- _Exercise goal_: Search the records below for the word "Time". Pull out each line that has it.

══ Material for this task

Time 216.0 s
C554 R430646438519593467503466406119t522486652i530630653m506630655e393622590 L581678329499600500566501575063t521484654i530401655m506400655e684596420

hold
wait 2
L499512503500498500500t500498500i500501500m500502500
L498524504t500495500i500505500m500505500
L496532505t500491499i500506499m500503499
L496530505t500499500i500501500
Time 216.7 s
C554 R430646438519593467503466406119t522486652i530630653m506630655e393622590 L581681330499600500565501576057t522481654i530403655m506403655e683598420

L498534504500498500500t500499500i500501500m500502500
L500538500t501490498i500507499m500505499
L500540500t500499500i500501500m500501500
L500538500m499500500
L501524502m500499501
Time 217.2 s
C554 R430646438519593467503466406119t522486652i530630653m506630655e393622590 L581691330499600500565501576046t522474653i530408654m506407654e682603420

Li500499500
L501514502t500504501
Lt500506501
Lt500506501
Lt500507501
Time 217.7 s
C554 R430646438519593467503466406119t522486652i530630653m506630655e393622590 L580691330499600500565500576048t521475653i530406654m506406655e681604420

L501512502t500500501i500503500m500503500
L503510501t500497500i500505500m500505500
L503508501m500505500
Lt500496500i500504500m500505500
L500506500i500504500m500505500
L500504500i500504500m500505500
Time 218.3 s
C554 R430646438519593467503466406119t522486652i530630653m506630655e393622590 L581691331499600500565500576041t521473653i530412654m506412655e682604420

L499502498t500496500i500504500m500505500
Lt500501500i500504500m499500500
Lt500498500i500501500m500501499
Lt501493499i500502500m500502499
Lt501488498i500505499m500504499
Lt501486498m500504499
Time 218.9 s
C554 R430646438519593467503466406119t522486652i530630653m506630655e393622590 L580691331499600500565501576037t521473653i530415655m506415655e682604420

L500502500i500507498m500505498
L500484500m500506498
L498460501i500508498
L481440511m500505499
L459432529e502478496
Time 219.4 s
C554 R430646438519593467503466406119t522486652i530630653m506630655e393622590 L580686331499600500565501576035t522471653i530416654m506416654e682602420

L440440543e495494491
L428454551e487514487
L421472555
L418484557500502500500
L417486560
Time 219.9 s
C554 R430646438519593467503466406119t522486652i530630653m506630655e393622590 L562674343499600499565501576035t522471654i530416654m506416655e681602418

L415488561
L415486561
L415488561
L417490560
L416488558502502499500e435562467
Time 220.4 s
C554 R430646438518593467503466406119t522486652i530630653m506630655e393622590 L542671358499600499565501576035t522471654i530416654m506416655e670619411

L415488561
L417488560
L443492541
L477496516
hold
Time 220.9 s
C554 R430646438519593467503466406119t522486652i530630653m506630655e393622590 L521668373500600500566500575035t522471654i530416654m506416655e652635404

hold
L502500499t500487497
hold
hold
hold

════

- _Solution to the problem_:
Time 216.0 s
Time 216.7 s
Time 217.2 s
Time 217.7 s
Time 218.3 s
Time 218.9 s
Time 219.4 s
Time 219.9 s
Time 220.4 s
Time 220.9 s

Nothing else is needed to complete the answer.